Author M.G. Vassanji delights York audience

On Thursday, Sept. 23 York’s Canadian Writers in Person course and reading series presented author M.G. Vassanji. Chris Cornish, a teaching assistant in the Canadian Writers in Person course, sent the following report to YFile.


“My name is Vikram Lall. I have the distinction of having been numbered one of Africa’s most corrupt men, a cheat of monstrous and reptilian cunning.” Such is the introduction to the title character of M.G. Vassanji’s award-winning novel The In-Between World of Vikram Lall. On Sept. 23, students and faculty of York were delighted to receive the author, who was preceded by a somewhat less scandalous reputation.



Right: M.G. Vassanji


Vassanji has earned well-deserved critical acclaim for The Book of Secrets (1994) and The In-Between World of Vikram Lall (2003) and stands in the first ranks of Canadian fiction writers. He is a two-time Giller Prize winner (1994 and 2003), received the 1990 Commonwealth Writers Prize for The Gunny Sack and was awarded the 2004 Trillium prize for In-Between World, his most recent novel. Vassanji, born in Kenya and raised in Tanzania, draws on his background to explore questions of identity and experience in the Arab-Indian culture.


Prior to his reading for the Canadian Writers in Person series, Vassanji attended a reception in the HNES building, accompanied by the Canadian Writers in Person series director, Professor Gail Vanstone. Vassanji, who invited people to address him as Moyez, was reserved and gracious in meeting with the students and faculty in attendance. The York University Foundation and Atkinson Dean Rhonda Lenton hosted the reception.


Introducing the author at the 7pm reading, Vanstone noted that in addition to his literary achievements, Vassanji also has a doctorate in nuclear physics.

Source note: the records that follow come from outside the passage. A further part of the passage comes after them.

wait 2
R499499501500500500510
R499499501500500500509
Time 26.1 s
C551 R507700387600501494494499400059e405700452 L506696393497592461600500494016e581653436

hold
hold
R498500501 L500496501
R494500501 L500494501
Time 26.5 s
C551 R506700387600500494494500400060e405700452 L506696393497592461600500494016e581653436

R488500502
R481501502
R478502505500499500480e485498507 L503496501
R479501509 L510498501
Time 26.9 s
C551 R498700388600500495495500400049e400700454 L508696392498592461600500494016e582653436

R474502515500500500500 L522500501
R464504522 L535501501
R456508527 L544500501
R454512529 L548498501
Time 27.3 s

The author then began to read from the opening chapter of The In-Between World of Vikram Lall, which introduces five children growing up together in the Kenya of the 1950s. The story describes their innocence transcending the boundaries of their differing African, Indian and European backgrounds. Vassanji described these moments as “gentle as dewdrops, transient and illusory like sunbeams; charming as a butterfly’s dance round a flower.”


He also read passages from later in the novel, when the children, now young adults, struggle to find their place in the newly independent Kenya of the 1960s. “It was a time when there was a lot of hope,” added Vasanji as he recalled this time in his own life. More light-hearted passages amused the audience and included scenes such as Vikram’s mother climbing a ladder to peep on his distraught sister, only to fall to the thorny flowerbed below. There was also the journey down River Road in Nairobi, where “according to local legend, you could come and buy a tire rim or headlight on this street, to replace your stolen article, only to find yourself inspecting your own property in the first place.”

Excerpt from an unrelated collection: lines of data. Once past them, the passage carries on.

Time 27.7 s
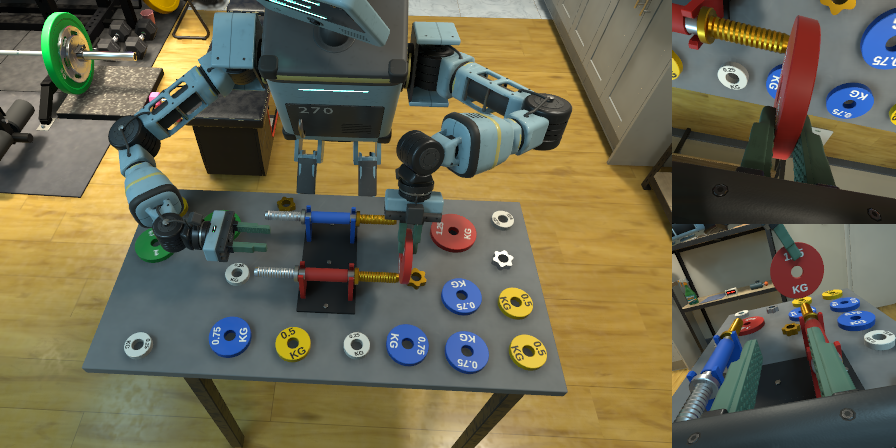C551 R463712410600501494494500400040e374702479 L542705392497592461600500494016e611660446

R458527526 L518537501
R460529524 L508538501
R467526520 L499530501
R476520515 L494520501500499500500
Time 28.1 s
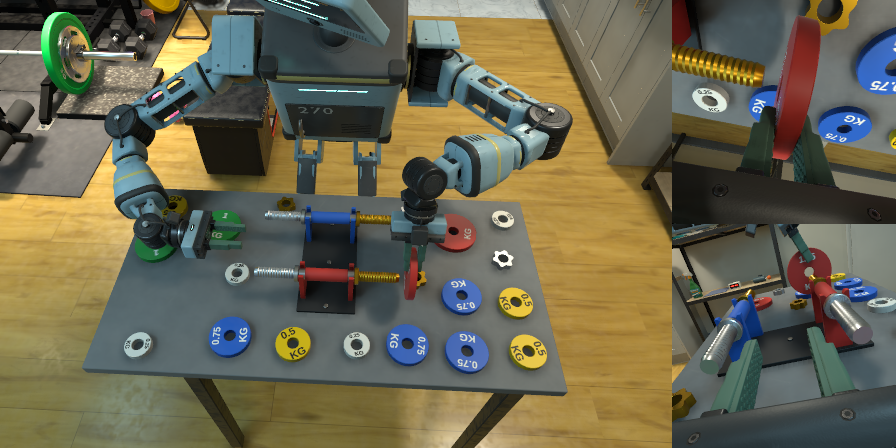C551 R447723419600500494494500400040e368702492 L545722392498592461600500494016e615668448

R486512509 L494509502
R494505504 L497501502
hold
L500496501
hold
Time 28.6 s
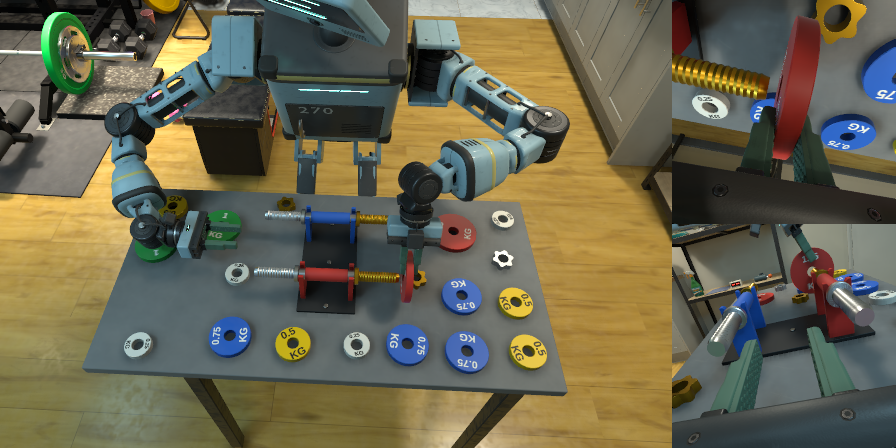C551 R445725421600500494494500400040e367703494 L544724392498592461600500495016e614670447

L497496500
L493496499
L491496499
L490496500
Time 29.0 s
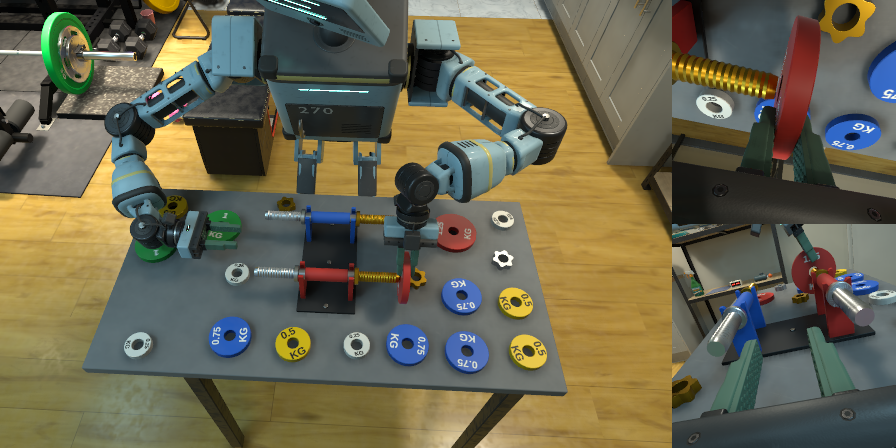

After the reading, Vassanji engaged in a lively Q&A discussion with the audience. Many students were interested in Vassanji’s writing process and asked numerous questions on this topic. He described an intuitive approach: “It’s how the voice comes to you. I don’t structure myself too much.”

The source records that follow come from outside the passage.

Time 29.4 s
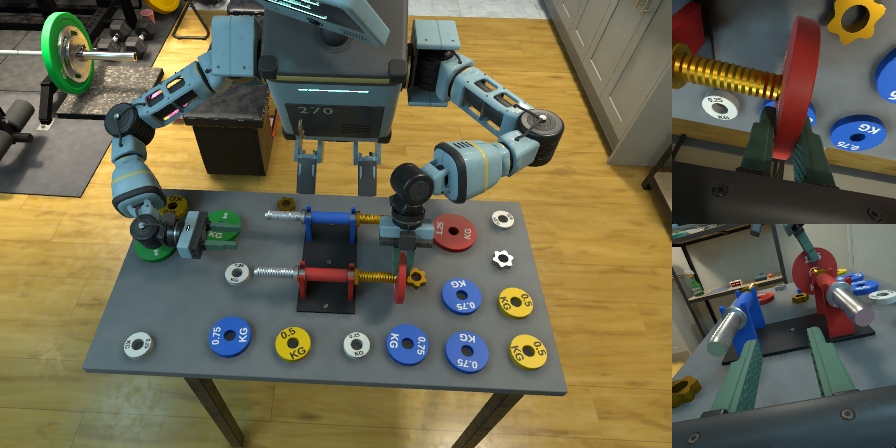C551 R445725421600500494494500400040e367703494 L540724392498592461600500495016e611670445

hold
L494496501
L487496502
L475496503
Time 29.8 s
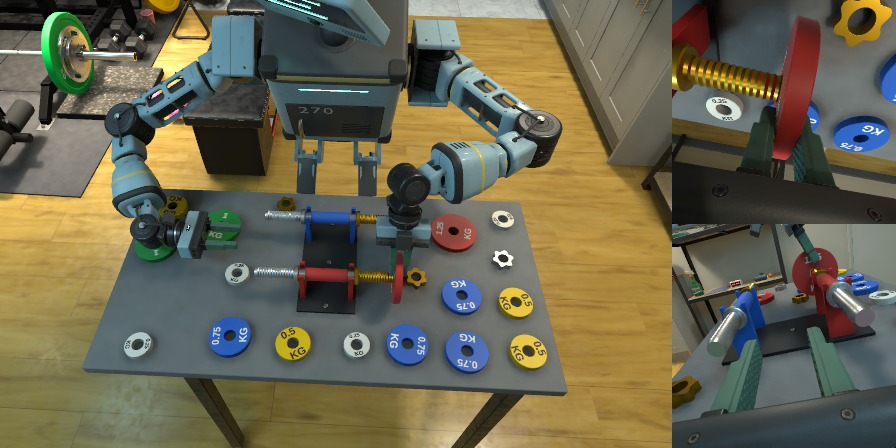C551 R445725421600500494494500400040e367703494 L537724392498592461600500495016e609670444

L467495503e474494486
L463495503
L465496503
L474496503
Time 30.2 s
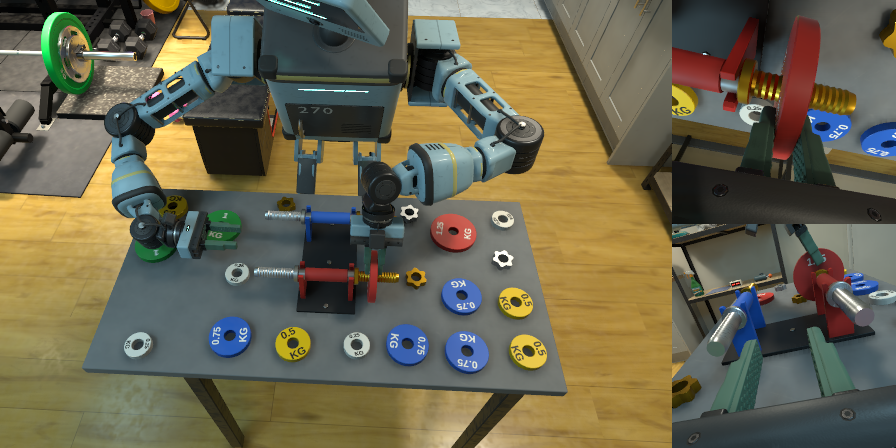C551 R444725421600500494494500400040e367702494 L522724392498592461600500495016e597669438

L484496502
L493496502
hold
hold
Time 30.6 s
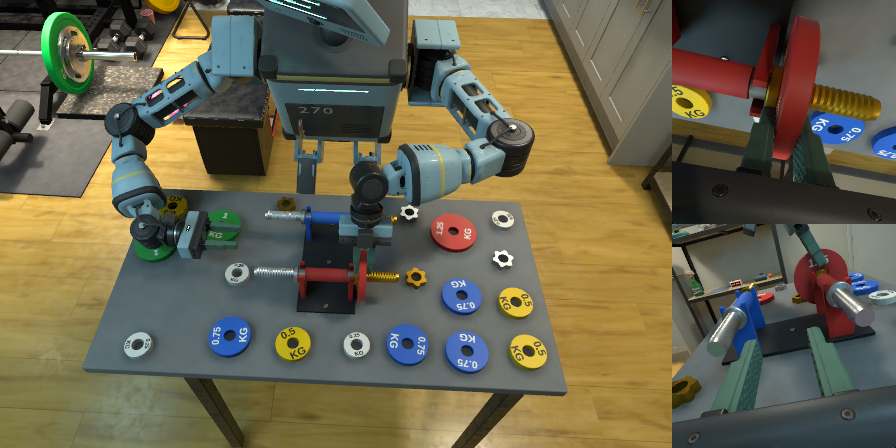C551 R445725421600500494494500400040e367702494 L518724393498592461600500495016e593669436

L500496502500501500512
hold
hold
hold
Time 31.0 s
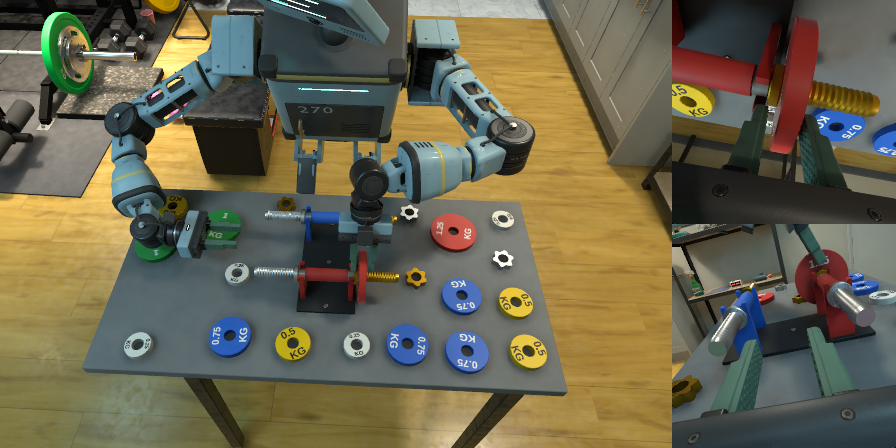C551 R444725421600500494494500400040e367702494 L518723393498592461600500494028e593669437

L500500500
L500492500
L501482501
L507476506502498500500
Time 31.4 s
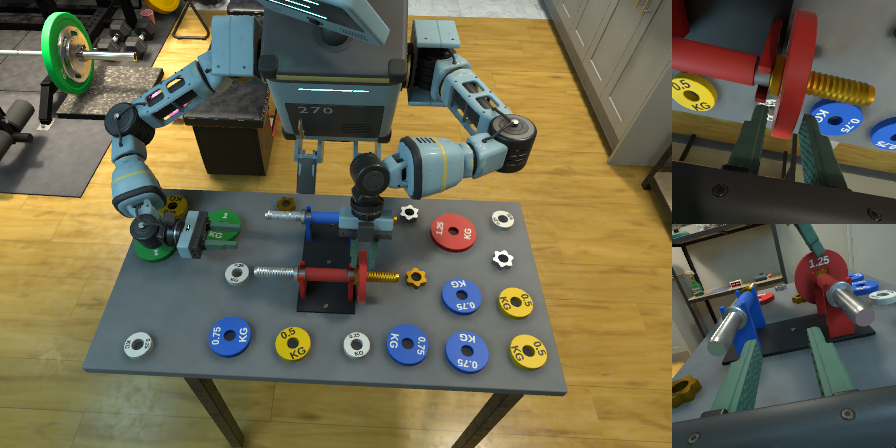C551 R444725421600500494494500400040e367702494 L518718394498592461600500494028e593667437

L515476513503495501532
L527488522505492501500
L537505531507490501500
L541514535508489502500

When asked about how much research he did for the novel, he said, “I started the novel first. A lot of time researchers just want information, maybe a little detail here and there. However, it makes me feel more complete when I have done research, and looked at a real newspaper story or held an object from those times. It just makes it feel more real. You find that generally when you know the material what you invent is not all that outlandish. It is already there.”


On visiting India for the first time in a number of years, he said, “There was such a familiarity on one hand, with the place, and how the people accepted you. Then there was another element to India. I first went in 1993 and there was a riot, which is basically just violence, a kind of butchery that happens. That’s the kind of thing I knew was not a part of me. It was not part of me in Africa and it was not part of me here, that kind of violence and the casual acceptance of it.”


While his background is different from that of the characters he writes about, Vassanji explains, “Every character you write you make human, so therefore you use your own humanity to understand even the most evil person, because you believe everyone is capable of that. The text itself requires some honesty, some consistency. If you try to put your views where they don’t fit in the story you’ve written, you can get into trouble. I see myself in every character.”


In response to a question about an event in the novel that ties his characters together, he responded, “I think that’s the basic premise in this novel, that in spite of politics, there’s a common humanity at which we touch each other.”


The Canadian Writers in Person series of public readings at York, which is free and open to the public, is also part of an introductory course on Canadian literature. Roo Borson, celebrated poet, will be the next author to read on Oct. 7, 2004.


Chris Cornish recently graduated from the Atkinson Faculty of Liberal & Professional Studies with a BA (Honours) in liberal studies. He is currently working on a masters in interdisciplinary studies at York.